What are PCBs usually made of?

I have experience with multilayer circuits and 
the process of making them, but I mainly worked
with flexible polyamides, not boards. The company 
I worked for used fiberglass (G-10?) as stiffener material, 
and I could assume PCBs are typically made 
with a fiberglass material, but I'd rather know. 

>>> steveg at transition.com 11/08/01 01:39PM >>>
The color of a PCB has absolutely nothing to do with quality.
Most PCBs are green because the solder mask is green.  Solder
mask is the coating on the outside of the board that keeps 
solder from sticking to everything when the assembly goes through 
a solder wave (thru hole), or keeps solder paste from oozing everywhere 
when the assembly goes through the IR process (surface mount).

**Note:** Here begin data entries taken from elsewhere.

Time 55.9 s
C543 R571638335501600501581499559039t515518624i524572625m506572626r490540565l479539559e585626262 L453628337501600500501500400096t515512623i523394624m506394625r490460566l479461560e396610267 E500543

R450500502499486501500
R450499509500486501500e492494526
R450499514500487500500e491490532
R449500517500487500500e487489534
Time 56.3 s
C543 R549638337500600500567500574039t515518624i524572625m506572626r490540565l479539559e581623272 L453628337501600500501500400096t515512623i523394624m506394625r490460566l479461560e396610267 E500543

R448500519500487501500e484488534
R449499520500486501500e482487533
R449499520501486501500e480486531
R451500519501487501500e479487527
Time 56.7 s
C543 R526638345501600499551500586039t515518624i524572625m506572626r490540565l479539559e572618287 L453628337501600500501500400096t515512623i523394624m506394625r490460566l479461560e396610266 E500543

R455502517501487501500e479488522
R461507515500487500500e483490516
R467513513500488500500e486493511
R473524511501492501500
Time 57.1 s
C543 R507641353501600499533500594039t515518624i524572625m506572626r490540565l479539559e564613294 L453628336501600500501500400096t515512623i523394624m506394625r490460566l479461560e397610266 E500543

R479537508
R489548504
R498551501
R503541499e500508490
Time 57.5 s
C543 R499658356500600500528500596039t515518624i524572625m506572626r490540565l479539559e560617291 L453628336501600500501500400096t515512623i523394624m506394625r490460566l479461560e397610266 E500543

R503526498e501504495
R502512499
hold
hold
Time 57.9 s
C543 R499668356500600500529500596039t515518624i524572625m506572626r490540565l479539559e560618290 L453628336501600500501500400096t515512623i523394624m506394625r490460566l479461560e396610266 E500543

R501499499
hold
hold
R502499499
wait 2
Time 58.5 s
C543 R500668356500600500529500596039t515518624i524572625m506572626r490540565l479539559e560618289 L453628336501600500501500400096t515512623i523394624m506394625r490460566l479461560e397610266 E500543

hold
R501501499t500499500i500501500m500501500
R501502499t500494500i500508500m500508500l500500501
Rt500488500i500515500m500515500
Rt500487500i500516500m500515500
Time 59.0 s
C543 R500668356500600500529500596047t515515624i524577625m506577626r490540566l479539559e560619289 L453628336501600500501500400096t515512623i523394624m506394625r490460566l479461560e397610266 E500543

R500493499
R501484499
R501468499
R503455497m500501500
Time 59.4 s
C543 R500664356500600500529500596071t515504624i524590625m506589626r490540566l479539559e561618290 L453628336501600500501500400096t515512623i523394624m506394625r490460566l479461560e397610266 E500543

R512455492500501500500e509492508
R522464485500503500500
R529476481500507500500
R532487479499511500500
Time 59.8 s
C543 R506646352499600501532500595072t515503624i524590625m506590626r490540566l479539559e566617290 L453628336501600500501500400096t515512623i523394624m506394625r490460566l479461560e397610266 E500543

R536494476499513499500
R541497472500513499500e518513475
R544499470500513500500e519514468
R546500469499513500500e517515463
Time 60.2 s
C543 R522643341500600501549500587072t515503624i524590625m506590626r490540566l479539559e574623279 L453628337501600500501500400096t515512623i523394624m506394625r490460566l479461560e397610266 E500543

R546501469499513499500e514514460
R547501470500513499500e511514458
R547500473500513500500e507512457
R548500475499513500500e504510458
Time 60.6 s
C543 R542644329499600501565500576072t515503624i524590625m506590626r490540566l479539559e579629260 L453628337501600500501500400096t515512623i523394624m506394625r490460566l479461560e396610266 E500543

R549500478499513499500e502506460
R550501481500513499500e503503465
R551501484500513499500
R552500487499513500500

We do some gigbit designs with buried traces, controlled impedance
some of which were 8 layers, some other designs were 14 layers.  
They were all green.

-----Original Message-----
From: phil at rephil.org [mailto:phil at rephil.org] 
On Thu, Nov 08, 2001 at 10:02:15AM -0600, jima wrote:
>  I had the same response once when someone told me the motherboard he
> bought was blue (as opposed to green).  He didn't get my line of
> questioning.  "WHAT IS THE TECHNICAL SIGNIFICANCE OF THE COLOR
> BLUE!?!?"  Seems like a pretty simple question to me. :)

There may be a little significance, but the color is just a by-product
if that is the case.

Many cheap (consumer electronics) PCB's are green, because they use a
cheaper board, and only one sided thru-holes.  Often times, blue
boards were a sign of a better board (I forget the material) with a
better (epoxy?) finish and dual sided / plated thru holes.  [1] Also,
I recall seeing blue typically on multilayer PCBs, i.e., 3 or 4
circuit layers sandwiched together, and in a really heavy RF
application (like a GHz processor) might even have an internal ground
plane.  I don't recall seeing green for "real" PCBs.

[1] Thru-holes are the holes in which the component leads go (though
many things are surface mount these days.)  A one-sided thru hole only
has a pad on one side of the board, while a plated thru-hole has
contact metal plated on the inside of the hole.  When the solder joint
is made, it's much more robust, and a cracked solder pad on one side
of the board won't cause bad connections as easily.